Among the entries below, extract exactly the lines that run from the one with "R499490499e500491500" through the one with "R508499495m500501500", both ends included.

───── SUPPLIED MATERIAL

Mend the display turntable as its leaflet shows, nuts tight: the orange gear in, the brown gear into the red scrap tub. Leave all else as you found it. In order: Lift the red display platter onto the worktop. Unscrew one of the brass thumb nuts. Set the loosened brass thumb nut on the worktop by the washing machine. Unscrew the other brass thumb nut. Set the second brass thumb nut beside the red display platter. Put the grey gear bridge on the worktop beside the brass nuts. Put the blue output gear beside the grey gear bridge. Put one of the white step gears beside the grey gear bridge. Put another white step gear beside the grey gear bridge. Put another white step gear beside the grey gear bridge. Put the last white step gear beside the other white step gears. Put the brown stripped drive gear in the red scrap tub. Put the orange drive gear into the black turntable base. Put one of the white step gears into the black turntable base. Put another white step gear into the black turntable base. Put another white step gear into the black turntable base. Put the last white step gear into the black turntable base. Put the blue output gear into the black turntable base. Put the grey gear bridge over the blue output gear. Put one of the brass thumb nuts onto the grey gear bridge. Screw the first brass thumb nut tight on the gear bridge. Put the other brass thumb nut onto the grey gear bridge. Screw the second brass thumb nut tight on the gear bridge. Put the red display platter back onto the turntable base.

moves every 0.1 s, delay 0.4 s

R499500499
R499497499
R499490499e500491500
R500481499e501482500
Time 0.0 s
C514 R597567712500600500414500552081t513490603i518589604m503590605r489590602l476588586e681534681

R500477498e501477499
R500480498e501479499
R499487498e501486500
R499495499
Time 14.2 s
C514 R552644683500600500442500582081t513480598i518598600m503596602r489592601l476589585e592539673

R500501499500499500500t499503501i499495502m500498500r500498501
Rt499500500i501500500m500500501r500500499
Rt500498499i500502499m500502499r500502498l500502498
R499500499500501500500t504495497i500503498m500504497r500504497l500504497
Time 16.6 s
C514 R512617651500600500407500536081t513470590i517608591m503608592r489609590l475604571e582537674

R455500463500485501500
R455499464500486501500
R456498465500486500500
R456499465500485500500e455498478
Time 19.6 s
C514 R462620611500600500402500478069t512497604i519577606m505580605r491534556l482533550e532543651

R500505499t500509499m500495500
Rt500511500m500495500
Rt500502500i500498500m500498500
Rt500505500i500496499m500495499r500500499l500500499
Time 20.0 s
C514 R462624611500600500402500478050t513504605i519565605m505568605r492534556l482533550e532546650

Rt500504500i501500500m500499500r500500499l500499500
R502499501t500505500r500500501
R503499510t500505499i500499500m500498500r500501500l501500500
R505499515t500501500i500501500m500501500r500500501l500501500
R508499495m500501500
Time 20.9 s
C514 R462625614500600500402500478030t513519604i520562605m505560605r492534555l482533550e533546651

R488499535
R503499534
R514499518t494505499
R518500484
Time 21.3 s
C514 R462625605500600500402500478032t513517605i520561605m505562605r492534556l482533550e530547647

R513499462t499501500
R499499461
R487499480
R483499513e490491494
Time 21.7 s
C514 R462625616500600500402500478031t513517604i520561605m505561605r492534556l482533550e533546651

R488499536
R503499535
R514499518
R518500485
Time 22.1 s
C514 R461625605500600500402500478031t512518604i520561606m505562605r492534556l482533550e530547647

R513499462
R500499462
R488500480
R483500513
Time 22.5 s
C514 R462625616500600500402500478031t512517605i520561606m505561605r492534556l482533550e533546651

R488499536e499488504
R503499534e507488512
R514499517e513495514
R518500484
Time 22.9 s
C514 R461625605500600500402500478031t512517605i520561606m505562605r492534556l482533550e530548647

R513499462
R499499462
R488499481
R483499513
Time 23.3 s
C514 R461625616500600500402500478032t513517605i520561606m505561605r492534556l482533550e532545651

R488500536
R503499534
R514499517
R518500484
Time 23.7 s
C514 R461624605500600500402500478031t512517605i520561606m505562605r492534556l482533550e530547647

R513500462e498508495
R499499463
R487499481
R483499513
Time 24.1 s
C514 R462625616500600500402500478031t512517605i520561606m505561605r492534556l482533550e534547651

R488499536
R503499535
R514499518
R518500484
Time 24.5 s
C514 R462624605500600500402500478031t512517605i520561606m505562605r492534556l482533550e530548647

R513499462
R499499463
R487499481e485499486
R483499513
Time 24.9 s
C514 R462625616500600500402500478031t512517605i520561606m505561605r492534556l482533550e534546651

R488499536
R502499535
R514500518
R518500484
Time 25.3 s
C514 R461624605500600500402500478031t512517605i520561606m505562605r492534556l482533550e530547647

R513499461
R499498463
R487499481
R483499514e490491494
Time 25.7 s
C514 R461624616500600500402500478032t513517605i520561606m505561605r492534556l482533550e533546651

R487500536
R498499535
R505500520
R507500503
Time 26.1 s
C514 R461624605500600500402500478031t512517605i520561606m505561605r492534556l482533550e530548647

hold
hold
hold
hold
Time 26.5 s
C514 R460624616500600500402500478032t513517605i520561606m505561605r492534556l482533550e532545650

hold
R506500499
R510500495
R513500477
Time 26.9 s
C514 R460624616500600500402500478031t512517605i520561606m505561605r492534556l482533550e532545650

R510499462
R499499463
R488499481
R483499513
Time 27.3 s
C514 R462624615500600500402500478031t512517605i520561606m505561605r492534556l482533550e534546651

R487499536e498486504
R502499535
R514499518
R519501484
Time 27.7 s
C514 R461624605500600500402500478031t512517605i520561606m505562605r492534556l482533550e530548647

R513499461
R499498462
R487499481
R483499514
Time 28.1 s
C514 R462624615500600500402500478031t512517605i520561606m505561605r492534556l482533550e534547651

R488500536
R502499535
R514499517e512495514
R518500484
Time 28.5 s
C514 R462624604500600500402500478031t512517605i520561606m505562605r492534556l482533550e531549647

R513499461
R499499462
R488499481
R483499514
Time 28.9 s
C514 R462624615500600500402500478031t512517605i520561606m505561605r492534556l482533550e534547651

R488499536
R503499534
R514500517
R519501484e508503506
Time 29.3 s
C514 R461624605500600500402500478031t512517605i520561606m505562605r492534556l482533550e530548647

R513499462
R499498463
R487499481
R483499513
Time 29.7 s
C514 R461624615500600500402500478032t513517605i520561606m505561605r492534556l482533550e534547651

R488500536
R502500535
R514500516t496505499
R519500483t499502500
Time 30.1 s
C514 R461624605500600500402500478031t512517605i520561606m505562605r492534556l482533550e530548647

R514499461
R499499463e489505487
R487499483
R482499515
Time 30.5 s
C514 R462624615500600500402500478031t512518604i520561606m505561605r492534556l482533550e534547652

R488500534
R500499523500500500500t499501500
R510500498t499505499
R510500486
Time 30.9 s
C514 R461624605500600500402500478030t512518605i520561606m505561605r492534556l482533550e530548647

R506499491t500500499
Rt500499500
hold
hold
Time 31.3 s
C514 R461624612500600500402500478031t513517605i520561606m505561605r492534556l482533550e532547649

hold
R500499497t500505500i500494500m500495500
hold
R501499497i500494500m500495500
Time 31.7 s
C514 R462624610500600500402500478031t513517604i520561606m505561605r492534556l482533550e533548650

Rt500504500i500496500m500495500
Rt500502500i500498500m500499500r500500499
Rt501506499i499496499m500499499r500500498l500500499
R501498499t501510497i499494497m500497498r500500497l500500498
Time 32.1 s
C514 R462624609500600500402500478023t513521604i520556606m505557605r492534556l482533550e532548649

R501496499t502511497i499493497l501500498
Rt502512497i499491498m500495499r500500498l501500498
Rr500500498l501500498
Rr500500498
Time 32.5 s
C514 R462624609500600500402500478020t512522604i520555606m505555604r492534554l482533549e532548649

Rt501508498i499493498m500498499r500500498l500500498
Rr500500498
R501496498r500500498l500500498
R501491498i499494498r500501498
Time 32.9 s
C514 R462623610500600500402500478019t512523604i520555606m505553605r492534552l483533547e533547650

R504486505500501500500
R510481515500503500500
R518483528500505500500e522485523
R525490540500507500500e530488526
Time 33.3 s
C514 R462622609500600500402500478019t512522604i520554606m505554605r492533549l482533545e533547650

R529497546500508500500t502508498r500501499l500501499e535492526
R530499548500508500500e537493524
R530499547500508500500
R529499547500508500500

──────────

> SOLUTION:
R499490499e500491500
R500481499e501482500
Time 0.0 s
C514 R597567712500600500414500552081t513490603i518589604m503590605r489590602l476588586e681534681

R500477498e501477499
R500480498e501479499
R499487498e501486500
R499495499
Time 14.2 s
C514 R552644683500600500442500582081t513480598i518598600m503596602r489592601l476589585e592539673

R500501499500499500500t499503501i499495502m500498500r500498501
Rt499500500i501500500m500500501r500500499
Rt500498499i500502499m500502499r500502498l500502498
R499500499500501500500t504495497i500503498m500504497r500504497l500504497
Time 16.6 s
C514 R512617651500600500407500536081t513470590i517608591m503608592r489609590l475604571e582537674

R455500463500485501500
R455499464500486501500
R456498465500486500500
R456499465500485500500e455498478
Time 19.6 s
C514 R462620611500600500402500478069t512497604i519577606m505580605r491534556l482533550e532543651

R500505499t500509499m500495500
Rt500511500m500495500
Rt500502500i500498500m500498500
Rt500505500i500496499m500495499r500500499l500500499
Time 20.0 s
C514 R462624611500600500402500478050t513504605i519565605m505568605r492534556l482533550e532546650

Rt500504500i501500500m500499500r500500499l500499500
R502499501t500505500r500500501
R503499510t500505499i500499500m500498500r500501500l501500500
R505499515t500501500i500501500m500501500r500500501l500501500
R508499495m500501500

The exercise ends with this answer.